Publication year - 2017
Publication title -
anz journal of surgery
Language(s) - English
Resource type - Journals
SCImago Journal Rank - 0.426
H-Index - 70
eISSN - 1445-2197
pISSN - 1445-1433
DOI - 10.1111/ans.13824
Subject(s) - medicine , surgery , abdominal surgery , cholecystectomy , retrospective cohort study , emergency department , general surgery , emergency medicine , psychiatry
Background Interhospital transfer of patients requiring emergency surgery is common practice. It has the potential to delay surgical intervention, increase rate of complications and thus length of hospital stay. Methods A retrospective cohort study was conducted of adult patients who underwent emergency surgery for abdominal pain at a large metropolitan hospital in New South Wales (Hospital A) in 2013. The impact of interhospital transfer on time to surgical intervention, post‐operative length of stay and overall length of stay was assessed. Results Of the 910 adult patients who underwent emergency surgery for abdominal pain at Hospital A in 2013, 31.9% ( n = 290) were transferred by road ambulance from a local district hospital (Hospital B). The leading surgical procedures performed were appendicectomy ( n = 299, 32.9%), cholecystectomy ( n = 174, 19.1%), gastrointestinal endoscopy ( n = 95, 10.4%), cystoscopy ( n = 86, 9.5%), hernia repair ( n = 45, 4.9%), salpingectomy ( n = 19, 2.1%) and oversewing of perforated peptic ulcer ( n = 13, 1.4%).
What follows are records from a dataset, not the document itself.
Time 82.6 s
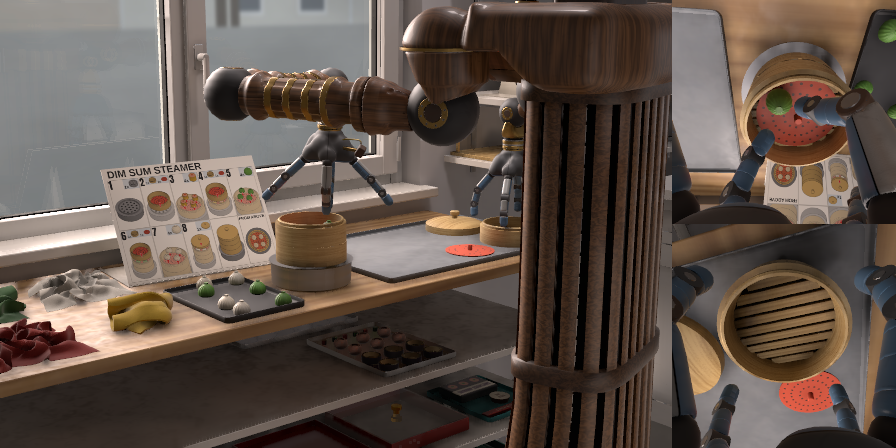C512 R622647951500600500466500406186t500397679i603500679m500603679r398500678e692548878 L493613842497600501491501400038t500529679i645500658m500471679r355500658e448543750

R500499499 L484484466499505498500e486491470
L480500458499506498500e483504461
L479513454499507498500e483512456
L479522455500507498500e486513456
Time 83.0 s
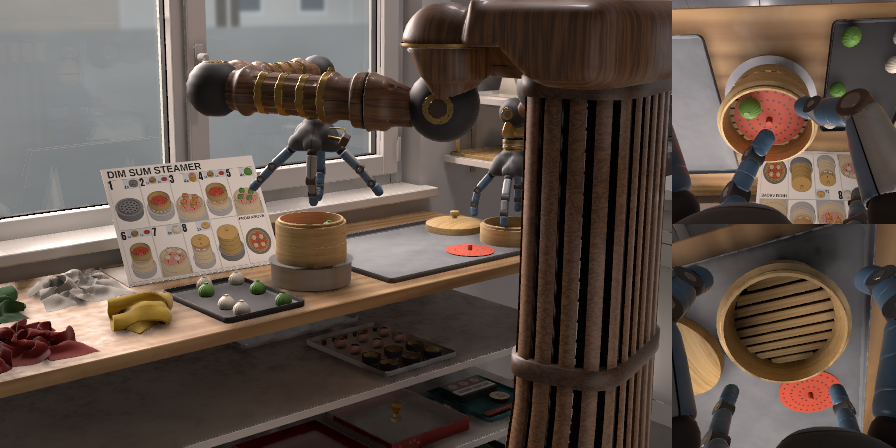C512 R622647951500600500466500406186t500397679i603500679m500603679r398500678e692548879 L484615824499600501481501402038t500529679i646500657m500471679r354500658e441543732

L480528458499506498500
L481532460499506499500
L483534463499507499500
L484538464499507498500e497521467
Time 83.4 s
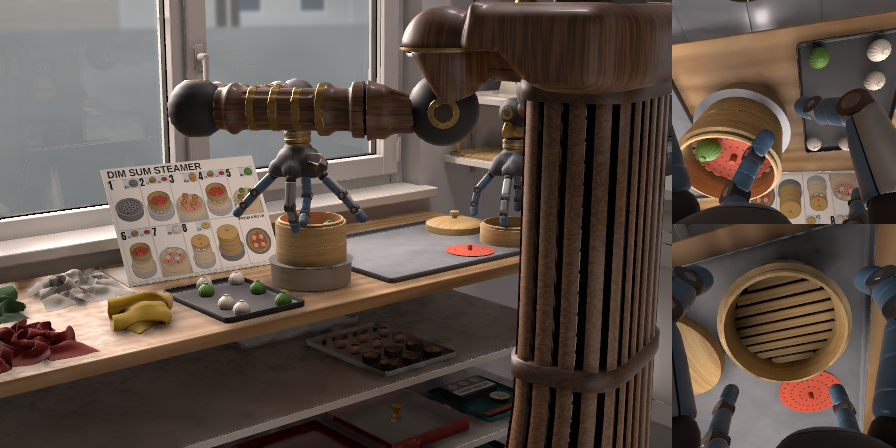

Overall, interhospital transfer ( n = 290, 31.9%) was associated with increases in mean time to surgical intervention (14.2 h, P < 0.001), post‐operative length of stay (1.1 days, P = 0.001) and overall length of stay (1.6 days, P < 0.001). Delayed surgical intervention was observed across all procedure types except surgery for perforated peptic ulcer, where transferred patients underwent surgery within a comparable timeframe to direct admissions. Conclusion Interhospital transfer delays surgical intervention and increases length of hospital stay. This mandates attention due to the implications for patient outcomes and added burden to the healthcare system. The system did, however, show capability to appropriately expedite surgery for acutely life‐threatening cases.